Pelo direito a si de forma integral: para que mulheres vivam sem importunações

A colunista do Nós Maria Chantal traz relato pessoal sobre Educação Sexual nas escolas e aponta a importância desta ferramenta contra abusos e assédios

21|01|2025

- Alterado em 21|01|2025

Por Maria Chantal

O riso é uma poderosa ferramenta de ensino. Por mais subestimado que ele possa ser, é a partir desse instrumento que conseguimos ultrapassar barreiras e facilitar a compreensão e aprendizagem de temas classificados como tabu, desconfortáveis ou que causam sensação de afastamento. Utilizado enquanto material pedagógico desde os tempos de Platão, foi através do riso que me deparei com uma das melhores aulas sobre sexo, durante a minha infância.

Quando eu tinha mais ou menos 11 anos, recebi a minha primeira aula de educação sexual com educadores vestidos de palhaços e – literalmente – fazendo muita palhaçada. Eles explicaram um monte de coisas referentes ao conteúdo da cartilha que foi distribuída para cada aluno, mas só lembro dos assuntos referentes à camisinha, pois além de demonstrar como utilizá-la, a equipe criou alguns balões a partir do preservativo para mostrar que o material é bastante expansivo. Foi uma aula super interessante que aconteceu no auditório da escola. Infelizmente, na época, ao levar minha cartilha para casa, minha mãe guardou-a e me proibiu de ver aquele material novamente, pois ela achava que crianças não podiam receber educação sexual.

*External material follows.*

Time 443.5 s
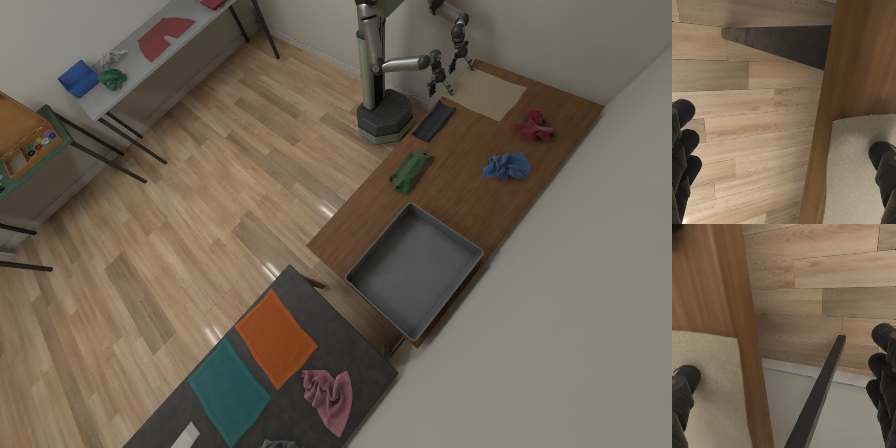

Um ponto crucial a todas as pessoas que cuidam de crianças e pré-adolescentes é a compreensão de que a educação sexual é importante e pode ser a principal (se não a única) ferramenta a apresentar um conceito básico para as relações humanas: o consentimento.


“Sem consentimento, qualquer ato sexual é uma violação dos direitos dessa pessoa. É importante entender que o consentimento deve ser explícito, contínuo e pode ser retirado a qualquer momento. Não é algo que pode ser presumido com base na roupa ou no comportamento da pessoa. Mesmo dentro de relacionamentos ou casamentos, o consentimento é essencial.”

Definição a partir do programa Pautas Femininas, episódio: “Precisamos falar sobre consentimento” da Rádio Senado.


Mas o que é consentimento?

A Planned Parenthood, organização defensora de direitos reprodutivos estadunidense, define consentimento como algo que é:

Dado de forma livre: uma escolha que você faz sem pressão, manipulação ou sob a influência de drogas ou álcool.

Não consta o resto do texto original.